Tuesday, 30 November 2010

The Law of Unintended Consequences

In a recent post, Warp and Weft, I was flirting with the idea of adding tension and depth to your narrative by contrasting the style of your writing with the subject matter, suggesting for example that you might try dealing with dark material in a light-hearted manner. With a kind of weird synchronicity, I have just finished reading Alone in Berlin by Hans Fallada, which was first published in 1947 and offers a gripping account of German resistance to the Nazis in Berlin during the Second World War.

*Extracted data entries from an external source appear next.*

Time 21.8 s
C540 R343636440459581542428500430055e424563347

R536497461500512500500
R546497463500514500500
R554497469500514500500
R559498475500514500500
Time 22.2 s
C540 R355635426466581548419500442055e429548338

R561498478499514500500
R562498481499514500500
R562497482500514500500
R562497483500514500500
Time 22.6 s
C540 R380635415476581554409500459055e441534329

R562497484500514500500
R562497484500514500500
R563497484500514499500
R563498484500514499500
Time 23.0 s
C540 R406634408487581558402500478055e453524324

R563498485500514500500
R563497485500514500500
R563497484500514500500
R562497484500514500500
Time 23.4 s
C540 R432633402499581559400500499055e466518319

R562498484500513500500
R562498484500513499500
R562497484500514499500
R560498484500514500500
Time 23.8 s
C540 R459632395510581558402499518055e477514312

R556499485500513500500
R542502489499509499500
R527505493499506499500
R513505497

Fallada explores what it is like for a country to be occupied by its own bureaucrats and politicians, but he describes the brutalising effect of the Third Reich in an almost picaresque fashion: the boot boys of the Gestapo come across as rogues, an assortment of low lifes on the make, and many of them are fallible, even comic figures.

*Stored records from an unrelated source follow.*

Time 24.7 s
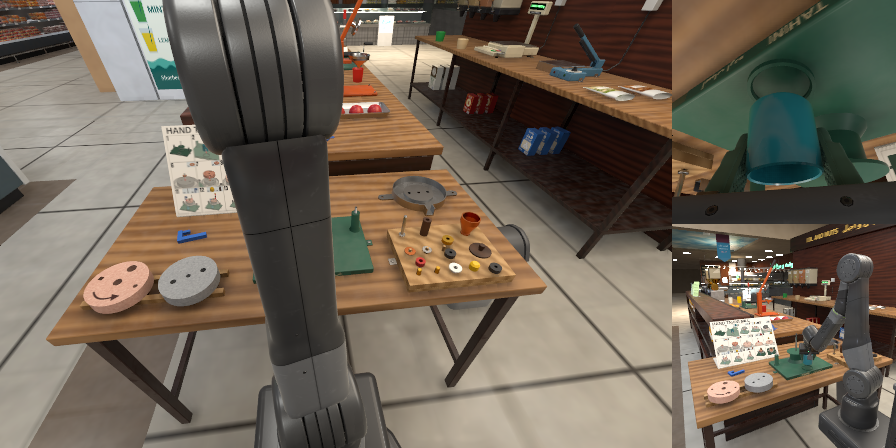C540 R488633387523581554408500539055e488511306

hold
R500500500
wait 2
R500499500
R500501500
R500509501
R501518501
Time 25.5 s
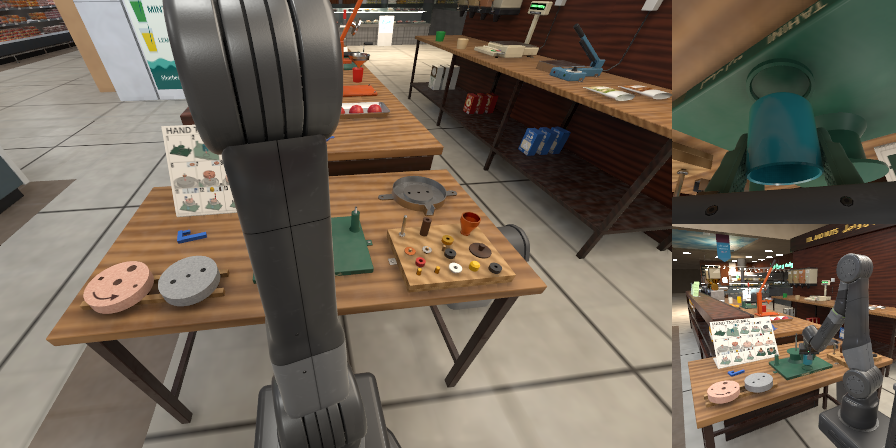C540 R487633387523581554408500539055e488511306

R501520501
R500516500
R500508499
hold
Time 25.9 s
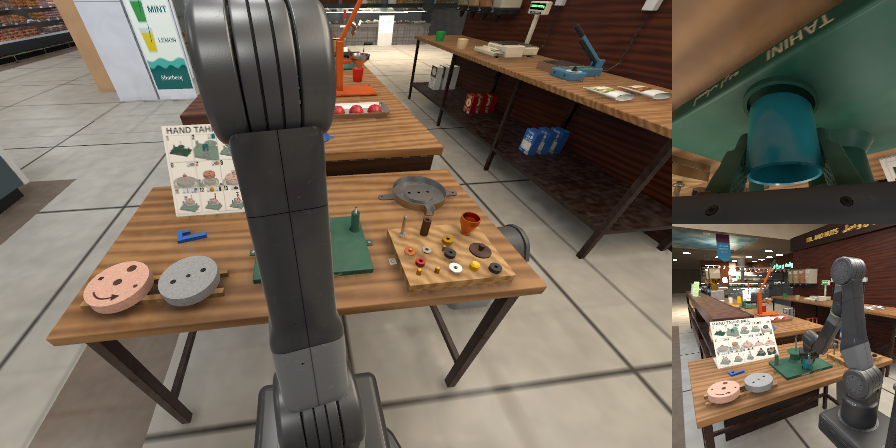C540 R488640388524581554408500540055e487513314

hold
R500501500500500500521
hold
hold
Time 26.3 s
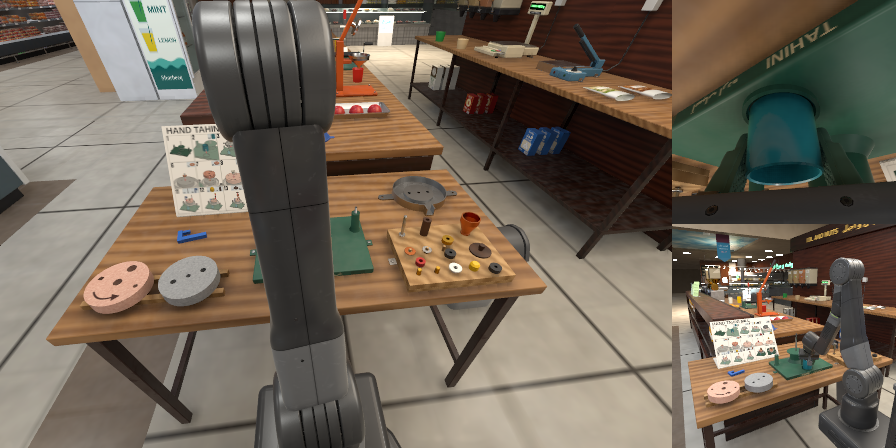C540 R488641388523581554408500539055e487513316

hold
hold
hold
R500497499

I found this having a strange effect on me as I was reading: the characters were believable, but the light, almost jaunty way in which Fallada portrayed them became it increasingly alienating.  Their offhand violence and treachery somehow failed to register on an emotional level and I found myself thinking that certainly the first half of the book was almost Brechtian in the style -- I half expected Mother Courage to bob in and burst into song.

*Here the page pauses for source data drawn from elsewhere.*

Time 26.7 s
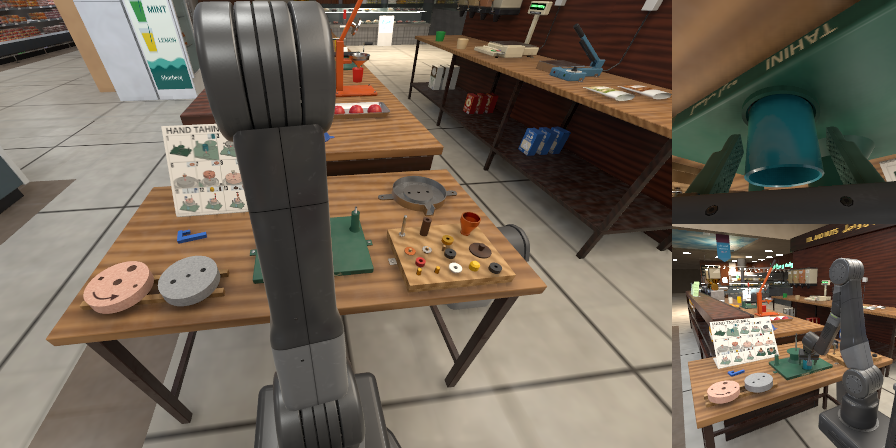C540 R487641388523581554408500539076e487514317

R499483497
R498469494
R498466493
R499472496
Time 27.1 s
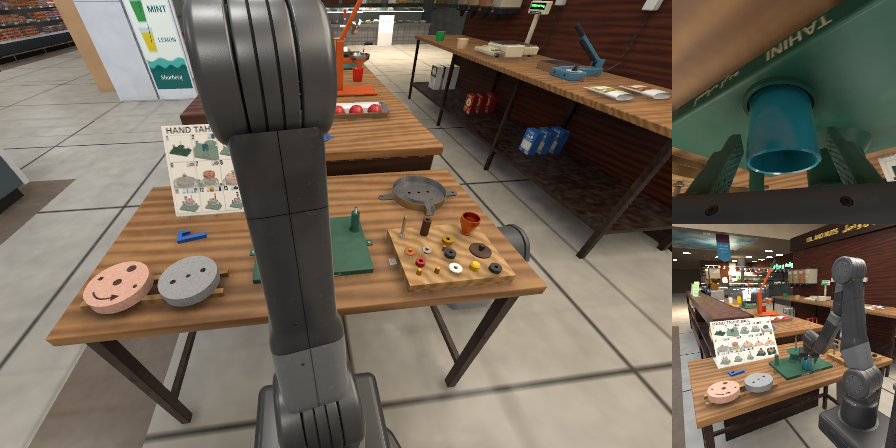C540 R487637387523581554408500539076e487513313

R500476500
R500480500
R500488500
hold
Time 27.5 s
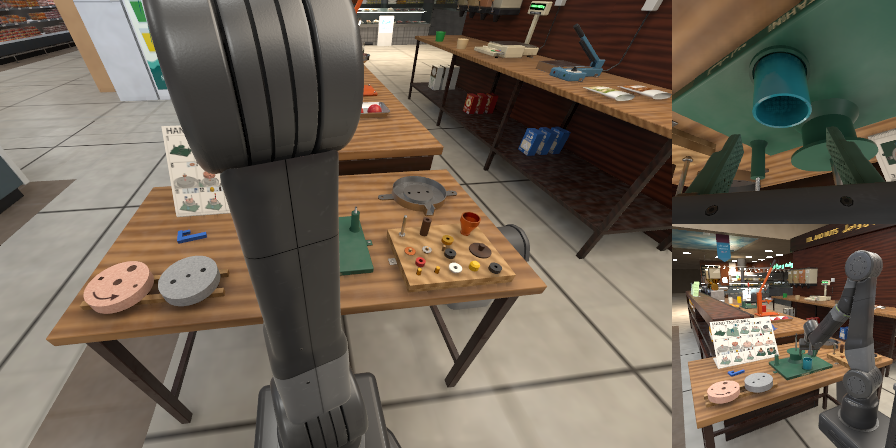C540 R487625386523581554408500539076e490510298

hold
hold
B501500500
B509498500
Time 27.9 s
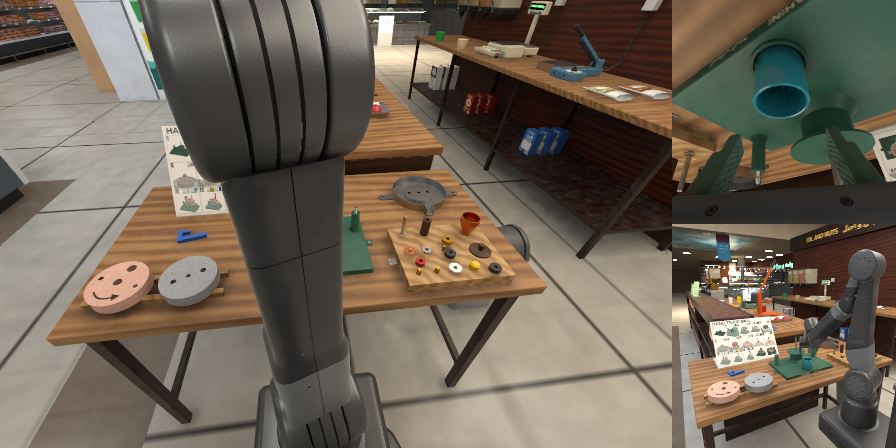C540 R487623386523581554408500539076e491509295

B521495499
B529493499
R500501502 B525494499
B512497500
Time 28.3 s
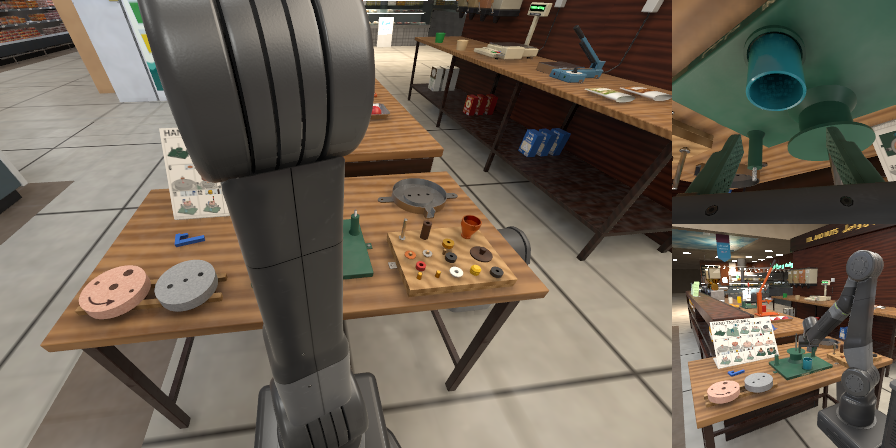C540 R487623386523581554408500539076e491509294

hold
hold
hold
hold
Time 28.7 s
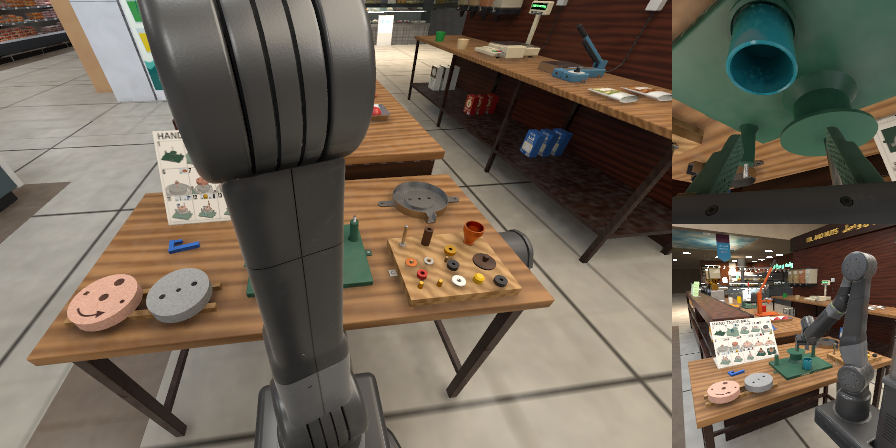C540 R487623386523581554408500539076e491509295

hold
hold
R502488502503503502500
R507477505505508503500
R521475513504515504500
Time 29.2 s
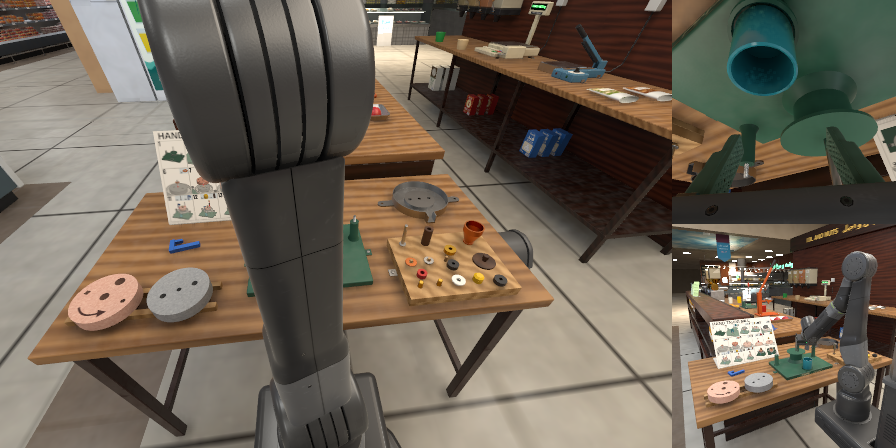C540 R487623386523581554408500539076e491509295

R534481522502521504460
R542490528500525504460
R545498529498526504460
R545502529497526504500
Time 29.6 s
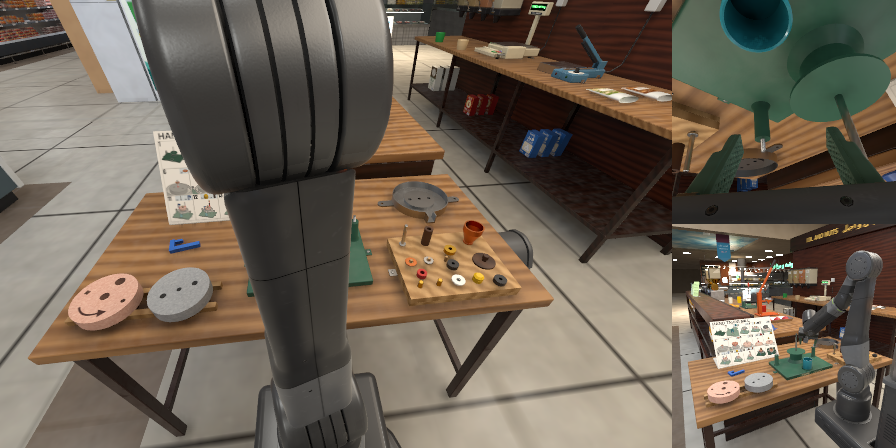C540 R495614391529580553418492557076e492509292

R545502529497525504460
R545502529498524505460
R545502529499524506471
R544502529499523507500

When the hero Otto Quangel is arrested, the narrative becomes altogether darker and his tribulations are described with such grimness that it was impossible not to be drawn into his plight.  He himself regrets the repressed way in which he has lived his life, and just as he failed to reach out to the people he cared about most, many of Fallada's characters failed to reach out to me.

Which makes me think that if you are experimenting with your writing, using different stylistic techniques, it is important to keep interrogating what you were doing.  Write with your heart, but make sure that your editorial brain stays alert, so that you don't achieve a dazzling effect in one part of your story, only to pay a high price for it somewhere else.